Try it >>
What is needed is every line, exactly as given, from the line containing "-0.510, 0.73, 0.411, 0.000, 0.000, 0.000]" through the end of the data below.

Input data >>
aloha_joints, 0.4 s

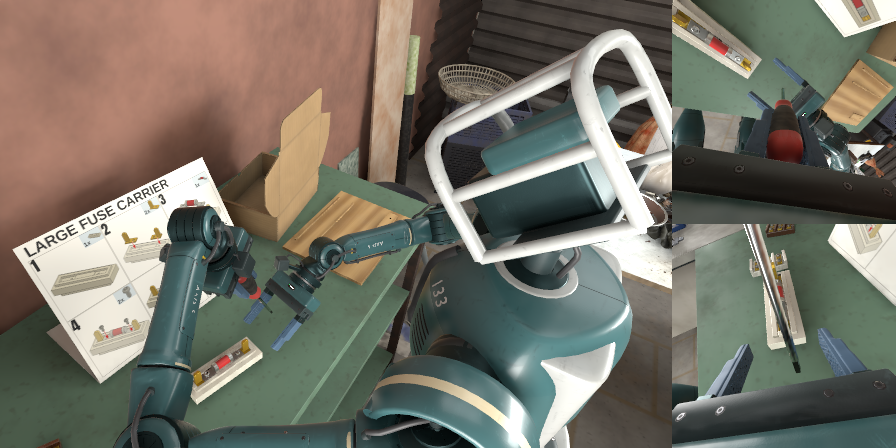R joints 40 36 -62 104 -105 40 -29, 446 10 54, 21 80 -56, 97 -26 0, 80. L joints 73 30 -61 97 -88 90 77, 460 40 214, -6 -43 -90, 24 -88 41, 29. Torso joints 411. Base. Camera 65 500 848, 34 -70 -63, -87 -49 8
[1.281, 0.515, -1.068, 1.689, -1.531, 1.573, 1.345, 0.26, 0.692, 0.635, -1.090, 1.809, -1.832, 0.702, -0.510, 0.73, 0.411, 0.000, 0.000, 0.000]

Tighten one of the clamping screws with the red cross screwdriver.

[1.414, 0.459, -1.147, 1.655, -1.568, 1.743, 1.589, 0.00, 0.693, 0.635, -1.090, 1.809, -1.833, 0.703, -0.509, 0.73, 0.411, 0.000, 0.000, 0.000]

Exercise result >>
[1.281, 0.515, -1.068, 1.689, -1.531, 1.573, 1.345, 0.26, 0.692, 0.635, -1.090, 1.809, -1.832, 0.702, -0.510, 0.73, 0.411, 0.000, 0.000, 0.000]

Tighten one of the clamping screws with the red cross screwdriver.

[1.414, 0.459, -1.147, 1.655, -1.568, 1.743, 1.589, 0.00, 0.693, 0.635, -1.090, 1.809, -1.833, 0.703, -0.509, 0.73, 0.411, 0.000, 0.000, 0.000]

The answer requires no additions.